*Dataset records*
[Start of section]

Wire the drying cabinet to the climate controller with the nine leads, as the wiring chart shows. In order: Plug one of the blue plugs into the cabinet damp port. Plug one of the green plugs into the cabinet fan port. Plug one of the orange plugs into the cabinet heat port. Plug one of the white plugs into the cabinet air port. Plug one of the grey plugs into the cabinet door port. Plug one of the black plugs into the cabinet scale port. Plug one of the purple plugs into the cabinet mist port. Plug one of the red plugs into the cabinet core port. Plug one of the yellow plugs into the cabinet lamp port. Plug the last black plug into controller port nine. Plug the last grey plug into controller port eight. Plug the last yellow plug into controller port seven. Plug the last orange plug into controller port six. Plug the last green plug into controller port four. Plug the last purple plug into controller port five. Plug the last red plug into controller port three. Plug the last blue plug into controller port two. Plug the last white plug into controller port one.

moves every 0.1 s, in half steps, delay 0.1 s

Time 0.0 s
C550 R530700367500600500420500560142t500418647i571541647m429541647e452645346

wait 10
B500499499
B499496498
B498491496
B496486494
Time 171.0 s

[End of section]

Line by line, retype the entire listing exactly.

Wire the drying cabinet to the climate controller with the nine leads, as the wiring chart shows. In order: Plug one of the blue plugs into the cabinet damp port. Plug one of the green plugs into the cabinet fan port. Plug one of the orange plugs into the cabinet heat port. Plug one of the white plugs into the cabinet air port. Plug one of the grey plugs into the cabinet door port. Plug one of the black plugs into the cabinet scale port. Plug one of the purple plugs into the cabinet mist port. Plug one of the red plugs into the cabinet core port. Plug one of the yellow plugs into the cabinet lamp port. Plug the last black plug into controller port nine. Plug the last grey plug into controller port eight. Plug the last yellow plug into controller port seven. Plug the last orange plug into controller port six. Plug the last green plug into controller port four. Plug the last purple plug into controller port five. Plug the last red plug into controller port three. Plug the last blue plug into controller port two. Plug the last white plug into controller port one.

moves every 0.1 s, in half steps, delay 0.1 s

Time 0.0 s
C550 R530700367500600500420500560142t500418647i571541647m429541647e452645346

wait 10
B500499499
B499496498
B498491496
B496486494
Time 171.0 s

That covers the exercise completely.